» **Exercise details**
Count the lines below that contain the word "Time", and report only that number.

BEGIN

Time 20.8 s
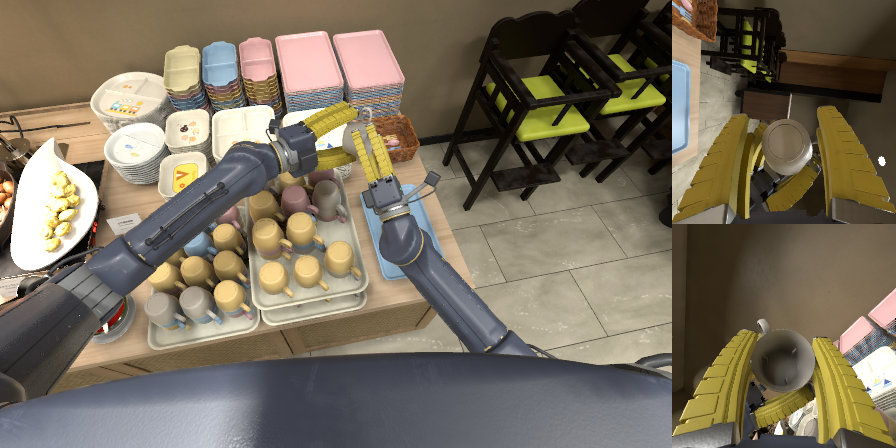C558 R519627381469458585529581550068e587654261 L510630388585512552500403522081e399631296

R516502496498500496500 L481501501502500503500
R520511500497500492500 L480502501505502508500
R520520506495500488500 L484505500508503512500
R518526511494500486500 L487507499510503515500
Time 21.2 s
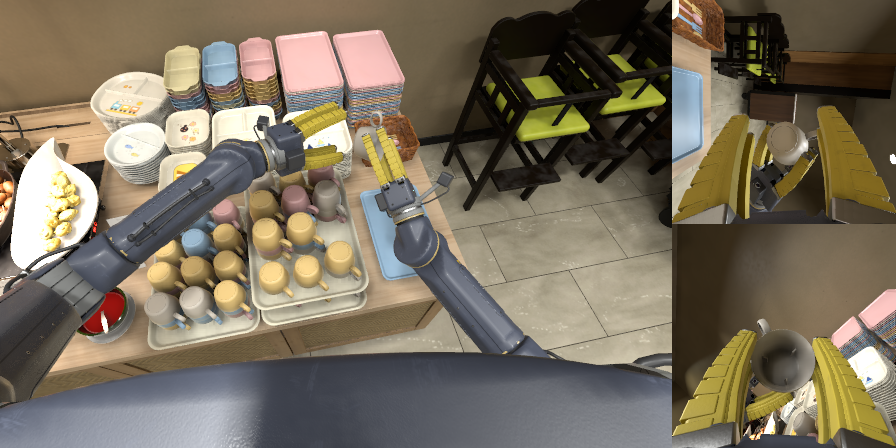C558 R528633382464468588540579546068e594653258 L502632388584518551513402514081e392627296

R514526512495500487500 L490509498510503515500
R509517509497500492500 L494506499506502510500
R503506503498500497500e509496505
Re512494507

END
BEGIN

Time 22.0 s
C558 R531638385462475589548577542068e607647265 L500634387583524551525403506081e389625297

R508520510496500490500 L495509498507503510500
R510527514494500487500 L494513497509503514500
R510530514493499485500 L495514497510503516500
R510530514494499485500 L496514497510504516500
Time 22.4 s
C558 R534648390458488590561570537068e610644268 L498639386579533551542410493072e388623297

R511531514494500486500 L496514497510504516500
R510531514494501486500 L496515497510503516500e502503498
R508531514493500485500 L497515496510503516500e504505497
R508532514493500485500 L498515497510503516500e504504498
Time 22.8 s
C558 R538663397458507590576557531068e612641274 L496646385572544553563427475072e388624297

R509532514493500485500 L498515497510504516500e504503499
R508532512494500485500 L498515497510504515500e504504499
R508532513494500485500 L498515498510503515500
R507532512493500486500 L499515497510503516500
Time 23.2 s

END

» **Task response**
6